Satu video. Dan satu nama tiba-tiba jadi simbol ketidakadilan. Tapi bagaimana jika "korban" itu punya rekam jejak hitam?

Martogi Sinaga mengklaim 16 lembunya digondol oknum TNI, sehari sebelum mediasi di Polres Labuhanbatu. Video itu viral. Publik marah. Dandim 0209 Letkol Kav Hanung Kaptiaji sampai angkat bicara dan membantah keras.

Tapi penelusuran berbagai media membongkar fakta lain: Martogi diduga memiliki pola sama sejak satu dekade lalu, mengklaim barang atau hak milik orang lain sebagai kepunyaannya sendiri.

Tahun 2016 ia dilaporkan penipuan dan penggelapan, berujung vonis satu tahun sepuluh bulan. Tahun 2018, ia kembali jadi tersangka kasus pengrusakan lahan milik orang lain.

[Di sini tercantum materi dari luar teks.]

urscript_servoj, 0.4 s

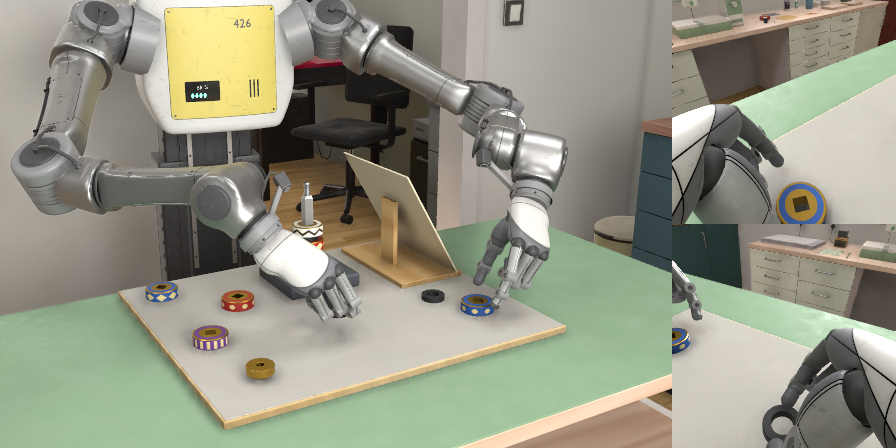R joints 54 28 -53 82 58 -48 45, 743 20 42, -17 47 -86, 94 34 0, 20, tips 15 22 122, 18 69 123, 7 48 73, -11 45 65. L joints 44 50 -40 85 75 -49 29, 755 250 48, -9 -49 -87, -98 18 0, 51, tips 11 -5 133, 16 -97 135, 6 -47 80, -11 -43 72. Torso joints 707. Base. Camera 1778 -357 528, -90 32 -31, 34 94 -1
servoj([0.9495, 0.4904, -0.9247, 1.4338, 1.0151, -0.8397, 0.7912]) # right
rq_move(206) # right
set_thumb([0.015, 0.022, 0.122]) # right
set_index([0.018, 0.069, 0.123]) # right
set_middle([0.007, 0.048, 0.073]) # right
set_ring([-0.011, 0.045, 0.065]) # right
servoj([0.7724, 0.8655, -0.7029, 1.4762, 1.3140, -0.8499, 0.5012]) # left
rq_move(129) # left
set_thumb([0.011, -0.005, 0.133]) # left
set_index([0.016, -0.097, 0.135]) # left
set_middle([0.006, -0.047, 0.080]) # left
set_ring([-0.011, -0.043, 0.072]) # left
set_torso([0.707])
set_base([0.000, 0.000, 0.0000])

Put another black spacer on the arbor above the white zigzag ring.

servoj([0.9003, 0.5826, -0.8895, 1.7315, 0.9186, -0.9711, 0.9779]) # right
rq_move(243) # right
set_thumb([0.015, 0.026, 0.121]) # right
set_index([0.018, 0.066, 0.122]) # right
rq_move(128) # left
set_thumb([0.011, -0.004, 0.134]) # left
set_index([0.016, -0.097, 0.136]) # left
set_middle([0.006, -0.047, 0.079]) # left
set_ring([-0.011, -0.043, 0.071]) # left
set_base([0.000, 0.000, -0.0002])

Dan kini? Anaknya, AR Hutabarat, sudah lebih dulu ditetapkan sebagai tersangka pencurian lembu milik Jefrey Agustono Ariska. 

Diduga karena tak terima anaknya jadi tersangka, Martogi dan komplotannya merekam video lalu menyebarkan narasi palsu menyeret TNI sebagai kambing hitam.   Di era viral, siapa lebih dulu berteriak "korban" dialah yang menang opini. Setidaknya, untuk sementara.